Tutto questo ci aiuta a comprendere il settimo giorno più che come “giorno del riposo”, come “giorno del compimento” e da questo punto di vista possiamo rileggere le opere dei sei giorni.
Il sabato così, diventa giorno della Presenza di Dio ed il luogo in cui la limitata temporalità dell’uomo, (essere per la morte lo chiama Heidegger) si dilata alla temporalità di Dio e in questa trova senso: agisco per un futuro senza fine in comunione con Dio.
IL SABATO CRISTIANO
Però noi non festeggiamo il sabato, ma la domenica: giorno del Signore (da die: giorno e Domus: Signore). Come mai?
Avevamo concluso la lettura 82 riferendoci al “Sabato di Cafarnao” di Mc 1,21 che in quel contesto, attraverso alcuni segni di liberazione dal male (miracoli) Gesù manifesta l’inizio di una Nuova creazione.
È un inizio che viene conclamato, ratificato con un segno ancora più grande: la Risurrezione.
Questo evento segna l’inizio di un tempo nuovo, una nuova era: quella in cui il Male nella sua espressione più radicale, la morte, è stato sconfitto da Gesù.
La domenica allora non è più il compimento dei sei giorni, ma appunto l’inizio della Nuova Creazione e il compimento della precedente.

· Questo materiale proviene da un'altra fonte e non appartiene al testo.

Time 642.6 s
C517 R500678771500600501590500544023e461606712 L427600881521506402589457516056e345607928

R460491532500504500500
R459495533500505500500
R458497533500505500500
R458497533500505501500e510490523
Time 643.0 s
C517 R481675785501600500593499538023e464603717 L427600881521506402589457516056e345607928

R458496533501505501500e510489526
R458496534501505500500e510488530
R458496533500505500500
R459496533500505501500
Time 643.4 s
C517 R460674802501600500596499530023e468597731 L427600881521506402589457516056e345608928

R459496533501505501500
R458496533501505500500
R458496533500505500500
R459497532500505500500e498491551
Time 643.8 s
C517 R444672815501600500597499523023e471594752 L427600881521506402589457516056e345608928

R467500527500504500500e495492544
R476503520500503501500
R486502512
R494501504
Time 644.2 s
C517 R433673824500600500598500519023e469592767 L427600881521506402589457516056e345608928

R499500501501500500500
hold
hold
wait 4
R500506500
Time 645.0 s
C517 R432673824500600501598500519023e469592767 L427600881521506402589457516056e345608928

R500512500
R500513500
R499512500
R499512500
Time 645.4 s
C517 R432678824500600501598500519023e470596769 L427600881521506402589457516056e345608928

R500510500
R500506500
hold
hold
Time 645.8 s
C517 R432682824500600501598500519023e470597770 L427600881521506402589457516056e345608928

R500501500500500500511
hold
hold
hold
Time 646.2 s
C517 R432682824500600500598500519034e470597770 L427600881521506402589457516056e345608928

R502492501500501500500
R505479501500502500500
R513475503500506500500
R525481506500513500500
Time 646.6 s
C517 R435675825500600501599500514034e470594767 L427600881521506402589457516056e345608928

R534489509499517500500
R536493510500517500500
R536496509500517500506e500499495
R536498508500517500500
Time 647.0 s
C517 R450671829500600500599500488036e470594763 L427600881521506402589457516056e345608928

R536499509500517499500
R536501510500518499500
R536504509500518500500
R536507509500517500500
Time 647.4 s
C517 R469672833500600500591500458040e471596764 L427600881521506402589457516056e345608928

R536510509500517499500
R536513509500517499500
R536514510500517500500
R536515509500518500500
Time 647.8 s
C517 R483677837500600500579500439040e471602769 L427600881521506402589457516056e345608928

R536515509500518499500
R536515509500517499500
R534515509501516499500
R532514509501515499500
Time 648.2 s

Pertanto la domenica è l’ottavo giorno.
Da questo nuovo punto di vista è possibile rileggere non solo il senso dei sei giorni, ma di tutta la storia perché Gesù è l’alfa e l’omega.
La lettura 82 terminava con le parole: “allora santificare la festa è un affare molto, molto serio“!… e forse possiamo completare il detto dicendo: “perché, lì, ci giochiamo la nostra esistenza“.